The CAT in York Condominium Corporation No. 288 v. Tamhane sheds some light on what corporations shouldn’t do when faced with concerns about an emotional support animal.
The applicant, YCC 288, is a residential condo corporation. Its governing documents prohibit all pets.
In October 2020, the respondent-tenant made an accommodation request under the Human Rights Code to have an emotional support dog. In support of his request, the respondent provided YCC 288 with two medical letters.
In November 2020, the request was approved by YCC 288, without any restrictions on the breed, size or weight of the emotional support animal. In December 2020, the respondent’s emotional support dog, Sumo, moved into YCC 288. In its approval letter, YCC 288 indicated that a “List of Conditions” was to follow within about a weeks’ time. No “List of Conditions” was provided until March 2022, approximately 1.5 years after approval.
In March 2022, YCC 288 provided the respondent with a “List of Conditions” which it unilaterally imposed on the respondent, without his consultation or any discussion. YCC 288 placed the following conditions on the respondent:
- While on the common elements, Sumo must be muzzled
- By the end of April 2022, Sumo must successfully complete the training RH (respondent) already initiated
- Entering and exiting the building with Sumo must be done via the north service corridor and north bank of elevators
- Sumo is not to be taken anywhere else on the common elements
YCC 288 brought an application before CAT seeking: (i) the removal of the respondent’s emotional support dog, Sumo; or in the alternative, (ii) an order that the respondent comply with the List of Conditions.
YCC 288 argued that Sumo posed a significant safety risk within the condo because of three alleged incidents of lunging – two of which security footage was presented by the condo – and several noise complaints (barking). YCC 288 argued that they could not accommodate Sumo any longer as he posed undue hardship.
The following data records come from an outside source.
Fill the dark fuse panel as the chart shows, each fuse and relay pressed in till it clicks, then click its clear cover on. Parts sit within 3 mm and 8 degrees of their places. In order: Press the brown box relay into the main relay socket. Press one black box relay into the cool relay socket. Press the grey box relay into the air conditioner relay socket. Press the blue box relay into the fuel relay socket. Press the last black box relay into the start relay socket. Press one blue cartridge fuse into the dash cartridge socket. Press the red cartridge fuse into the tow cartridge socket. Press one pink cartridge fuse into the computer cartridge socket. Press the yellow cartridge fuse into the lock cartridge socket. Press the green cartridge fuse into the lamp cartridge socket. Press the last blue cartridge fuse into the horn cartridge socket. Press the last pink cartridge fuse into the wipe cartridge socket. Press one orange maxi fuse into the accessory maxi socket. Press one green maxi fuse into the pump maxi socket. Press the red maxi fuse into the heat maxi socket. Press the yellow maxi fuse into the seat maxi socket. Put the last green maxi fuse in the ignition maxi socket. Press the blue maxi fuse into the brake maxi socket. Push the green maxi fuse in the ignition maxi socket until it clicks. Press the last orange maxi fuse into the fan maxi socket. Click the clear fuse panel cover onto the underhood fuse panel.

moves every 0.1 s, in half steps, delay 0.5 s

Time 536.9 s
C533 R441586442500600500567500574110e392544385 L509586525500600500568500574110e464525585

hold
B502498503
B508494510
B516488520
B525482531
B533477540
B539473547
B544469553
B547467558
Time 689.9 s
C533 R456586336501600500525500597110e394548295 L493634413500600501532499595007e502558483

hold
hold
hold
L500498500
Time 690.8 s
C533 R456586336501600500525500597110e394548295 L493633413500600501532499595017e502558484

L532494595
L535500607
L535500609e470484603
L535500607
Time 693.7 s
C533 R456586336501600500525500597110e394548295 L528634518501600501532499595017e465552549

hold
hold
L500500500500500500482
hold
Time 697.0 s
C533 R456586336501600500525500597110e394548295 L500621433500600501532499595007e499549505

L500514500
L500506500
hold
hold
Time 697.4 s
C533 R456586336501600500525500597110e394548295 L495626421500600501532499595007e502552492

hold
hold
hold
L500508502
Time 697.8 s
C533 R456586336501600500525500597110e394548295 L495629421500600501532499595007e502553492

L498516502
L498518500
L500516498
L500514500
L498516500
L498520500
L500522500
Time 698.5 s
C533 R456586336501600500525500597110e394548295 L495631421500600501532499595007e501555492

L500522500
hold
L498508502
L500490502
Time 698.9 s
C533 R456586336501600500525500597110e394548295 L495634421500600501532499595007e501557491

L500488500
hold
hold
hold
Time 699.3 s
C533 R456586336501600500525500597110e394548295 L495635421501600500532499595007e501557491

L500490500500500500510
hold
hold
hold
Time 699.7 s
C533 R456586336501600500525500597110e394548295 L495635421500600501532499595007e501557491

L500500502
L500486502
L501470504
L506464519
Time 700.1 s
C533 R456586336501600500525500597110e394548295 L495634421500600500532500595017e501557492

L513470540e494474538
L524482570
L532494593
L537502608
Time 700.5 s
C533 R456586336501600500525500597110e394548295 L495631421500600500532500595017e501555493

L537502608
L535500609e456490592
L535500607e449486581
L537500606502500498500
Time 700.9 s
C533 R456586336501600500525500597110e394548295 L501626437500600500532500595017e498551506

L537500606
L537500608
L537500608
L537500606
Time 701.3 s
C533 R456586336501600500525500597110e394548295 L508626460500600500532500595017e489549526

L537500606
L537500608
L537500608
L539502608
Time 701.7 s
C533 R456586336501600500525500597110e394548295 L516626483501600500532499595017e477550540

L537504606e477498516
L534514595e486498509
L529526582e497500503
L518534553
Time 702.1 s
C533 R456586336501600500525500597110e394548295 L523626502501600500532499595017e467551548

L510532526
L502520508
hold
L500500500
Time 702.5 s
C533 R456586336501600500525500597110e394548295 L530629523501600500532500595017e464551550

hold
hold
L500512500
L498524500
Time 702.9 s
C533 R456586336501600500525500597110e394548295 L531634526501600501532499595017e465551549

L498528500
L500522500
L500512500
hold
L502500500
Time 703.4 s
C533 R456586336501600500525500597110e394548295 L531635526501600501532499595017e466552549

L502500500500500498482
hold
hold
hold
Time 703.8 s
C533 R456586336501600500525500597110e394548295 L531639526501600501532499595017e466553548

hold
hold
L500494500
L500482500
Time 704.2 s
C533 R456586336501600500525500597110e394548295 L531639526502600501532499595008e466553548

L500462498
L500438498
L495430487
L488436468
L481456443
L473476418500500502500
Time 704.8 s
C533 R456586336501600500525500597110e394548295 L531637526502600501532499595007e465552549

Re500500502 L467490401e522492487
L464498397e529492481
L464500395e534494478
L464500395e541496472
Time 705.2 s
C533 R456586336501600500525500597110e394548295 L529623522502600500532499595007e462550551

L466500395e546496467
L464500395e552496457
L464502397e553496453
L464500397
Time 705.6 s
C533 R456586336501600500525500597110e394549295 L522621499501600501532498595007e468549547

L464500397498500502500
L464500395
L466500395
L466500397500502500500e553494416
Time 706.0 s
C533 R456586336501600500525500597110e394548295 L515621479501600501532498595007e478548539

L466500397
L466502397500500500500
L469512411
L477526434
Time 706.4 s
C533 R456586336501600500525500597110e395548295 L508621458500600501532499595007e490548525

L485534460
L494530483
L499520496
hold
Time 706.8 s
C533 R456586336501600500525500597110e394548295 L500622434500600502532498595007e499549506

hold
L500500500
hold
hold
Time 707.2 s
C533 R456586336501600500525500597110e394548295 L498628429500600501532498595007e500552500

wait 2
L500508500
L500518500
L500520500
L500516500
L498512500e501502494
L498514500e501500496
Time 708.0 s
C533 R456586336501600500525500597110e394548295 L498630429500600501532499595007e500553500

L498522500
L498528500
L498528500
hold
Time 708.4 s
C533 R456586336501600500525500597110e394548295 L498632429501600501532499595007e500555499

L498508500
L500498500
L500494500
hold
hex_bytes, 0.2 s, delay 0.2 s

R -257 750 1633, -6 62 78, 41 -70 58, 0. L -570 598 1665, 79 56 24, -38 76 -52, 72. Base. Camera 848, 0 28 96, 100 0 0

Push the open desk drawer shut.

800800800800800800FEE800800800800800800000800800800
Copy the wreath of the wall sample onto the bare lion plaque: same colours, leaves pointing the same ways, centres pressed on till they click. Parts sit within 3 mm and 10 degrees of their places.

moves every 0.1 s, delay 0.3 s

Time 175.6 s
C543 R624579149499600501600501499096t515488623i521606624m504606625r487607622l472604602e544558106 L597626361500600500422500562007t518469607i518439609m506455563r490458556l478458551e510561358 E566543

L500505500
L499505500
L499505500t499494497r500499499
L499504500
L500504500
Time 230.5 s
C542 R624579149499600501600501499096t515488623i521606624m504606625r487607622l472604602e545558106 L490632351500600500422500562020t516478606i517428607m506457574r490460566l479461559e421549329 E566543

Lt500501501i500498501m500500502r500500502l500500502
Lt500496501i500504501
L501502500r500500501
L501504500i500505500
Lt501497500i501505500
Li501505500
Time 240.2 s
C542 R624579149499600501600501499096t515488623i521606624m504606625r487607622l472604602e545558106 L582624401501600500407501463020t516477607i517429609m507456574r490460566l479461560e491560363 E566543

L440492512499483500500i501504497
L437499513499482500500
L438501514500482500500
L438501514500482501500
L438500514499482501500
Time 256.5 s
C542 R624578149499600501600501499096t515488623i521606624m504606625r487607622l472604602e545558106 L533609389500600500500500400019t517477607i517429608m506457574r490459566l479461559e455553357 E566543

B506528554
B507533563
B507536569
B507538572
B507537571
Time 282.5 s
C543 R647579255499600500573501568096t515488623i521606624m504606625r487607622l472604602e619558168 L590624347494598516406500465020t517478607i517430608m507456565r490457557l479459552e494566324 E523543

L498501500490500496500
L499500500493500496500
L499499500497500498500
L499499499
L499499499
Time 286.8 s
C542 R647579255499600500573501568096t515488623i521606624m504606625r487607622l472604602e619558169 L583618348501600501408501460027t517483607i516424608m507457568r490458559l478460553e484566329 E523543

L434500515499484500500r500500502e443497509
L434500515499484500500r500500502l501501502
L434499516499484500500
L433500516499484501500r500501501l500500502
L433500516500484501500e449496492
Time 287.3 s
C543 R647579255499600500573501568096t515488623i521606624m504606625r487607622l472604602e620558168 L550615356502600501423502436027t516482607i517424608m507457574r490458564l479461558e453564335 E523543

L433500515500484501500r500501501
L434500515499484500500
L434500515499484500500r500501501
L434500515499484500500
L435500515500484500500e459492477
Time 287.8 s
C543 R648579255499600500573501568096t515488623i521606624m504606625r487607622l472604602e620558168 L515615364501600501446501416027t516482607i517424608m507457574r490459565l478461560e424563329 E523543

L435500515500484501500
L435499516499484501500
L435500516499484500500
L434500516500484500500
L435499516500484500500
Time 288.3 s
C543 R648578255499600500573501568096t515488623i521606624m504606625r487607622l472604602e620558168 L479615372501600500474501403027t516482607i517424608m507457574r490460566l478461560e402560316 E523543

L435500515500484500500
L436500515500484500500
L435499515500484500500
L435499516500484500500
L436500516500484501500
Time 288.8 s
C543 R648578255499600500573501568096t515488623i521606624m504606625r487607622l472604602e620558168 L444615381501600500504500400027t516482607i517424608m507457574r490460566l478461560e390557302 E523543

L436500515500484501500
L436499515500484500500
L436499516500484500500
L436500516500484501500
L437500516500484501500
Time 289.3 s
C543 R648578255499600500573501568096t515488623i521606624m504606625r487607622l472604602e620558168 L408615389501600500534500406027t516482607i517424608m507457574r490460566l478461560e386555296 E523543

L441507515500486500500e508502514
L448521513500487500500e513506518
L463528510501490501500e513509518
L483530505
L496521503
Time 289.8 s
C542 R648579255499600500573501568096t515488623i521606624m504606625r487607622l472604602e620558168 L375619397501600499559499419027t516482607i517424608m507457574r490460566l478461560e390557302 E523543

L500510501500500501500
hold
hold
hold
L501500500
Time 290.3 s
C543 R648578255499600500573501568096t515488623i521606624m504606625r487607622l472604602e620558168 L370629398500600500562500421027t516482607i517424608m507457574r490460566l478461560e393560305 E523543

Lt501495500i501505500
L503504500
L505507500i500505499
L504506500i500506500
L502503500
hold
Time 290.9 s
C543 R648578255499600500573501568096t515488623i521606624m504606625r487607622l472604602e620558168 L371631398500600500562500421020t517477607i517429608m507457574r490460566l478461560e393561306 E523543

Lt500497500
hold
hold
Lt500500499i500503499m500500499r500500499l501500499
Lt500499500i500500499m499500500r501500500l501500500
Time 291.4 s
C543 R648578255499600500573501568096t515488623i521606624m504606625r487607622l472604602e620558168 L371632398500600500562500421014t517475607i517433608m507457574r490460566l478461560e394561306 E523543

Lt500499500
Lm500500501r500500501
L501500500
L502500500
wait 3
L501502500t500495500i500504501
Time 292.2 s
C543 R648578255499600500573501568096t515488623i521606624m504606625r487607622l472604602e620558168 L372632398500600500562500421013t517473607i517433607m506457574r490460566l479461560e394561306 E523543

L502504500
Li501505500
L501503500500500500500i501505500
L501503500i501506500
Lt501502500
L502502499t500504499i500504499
The Tribunal found that the accommodation/Sumo did not pose any undue hardship. In evaluating the evidence, the Tribunal held that the two security videos did not establish that Sumo had acted in any aggressive manner. The Tribunal held that Sumo did not display any aggression towards any other resident or dog. Rather, the Tribunal held that, in the one instance, the other dog was the aggressor. The Tribunal did not make a finding on the third incident as there was no security footage nor witness testimony.
The Tribunal also favoured the respondent’s evidence with respect to the barking allegations. The respondent produced multiple letters from its neighbours who confirmed they either did not hear Sumo or they were not bothered by occasionally hearing Sumo bark. Additionally, the respondent provided evidence that his Furbo (a device which notifies the respondent when Sumo barks for more than 1 minute) had not notified him of any barking incidents.
The Tribunal also found that YCC 288 failed to adhere to their process for addressing serious incidents before commencing the application.
The Tribunal denied the applicant’s request for an order for Sumo’s removal.
The Tribunal also denied the applicant’s request for an order enforcing the List of Conditions. The Tribunal held that YCC 288 did not engage in discussions with the respondent about their concerns for Sumo’s behaviour. Rather, YCC 288 unilaterally imposed conditions on Sumo in response to a complaint they received. As the complaints continued, YCC 288 failed to address their concerns directly with the respondent and made the decision to seek Sumo’s removal from the building and/or enforcement of their conditions, by filing this application with the Tribunal.
The Tribunal held that YCC 288 failed to comply with its procedural duties under the Code by failing to engage the respondent in discussions about their concerns with respect to the accommodation of Sumo.
As a result of YCC 288’s unsuccessful application, the Tribunal awarded the respondent 60% of his legal fees – over $9,000.00.
Takeaways:
When evaluating a resident’s accommodation requests, condo corporations should conduct their proper due diligence, obtain advice from its legal counsel, and most importantly, ensure that there is open dialogue and discussions with the accommodation seeker and with any subsequent concerns regarding the accommodation granted.
It is important for condominiums to implement standardized policies for responding to such requests and, should concerns arise, discuss these concerns with the individuals before taking egregious enforcement steps. Entering into accommodation agreements, that are approved by both parties, is an effective way to address these concerns in a standardized manner.